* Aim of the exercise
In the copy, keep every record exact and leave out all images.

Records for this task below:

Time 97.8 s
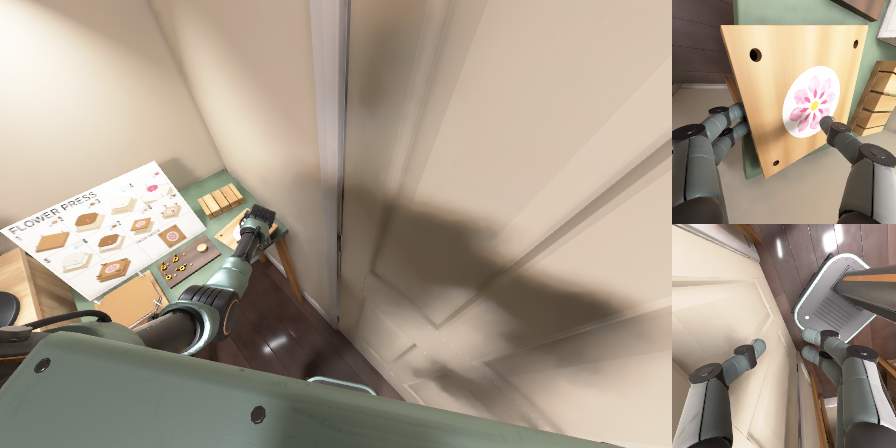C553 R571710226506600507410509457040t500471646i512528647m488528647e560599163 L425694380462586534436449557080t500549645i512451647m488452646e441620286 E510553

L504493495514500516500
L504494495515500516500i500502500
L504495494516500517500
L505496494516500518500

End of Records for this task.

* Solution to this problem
Time 97.8 s
C553 R571710226506600507410509457040t500471646i512528647m488528647e560599163 L425694380462586534436449557080t500549645i512451647m488452646e441620286 E510553

L504493495514500516500
L504494495515500516500i500502500
L504495494516500517500
L505496494516500518500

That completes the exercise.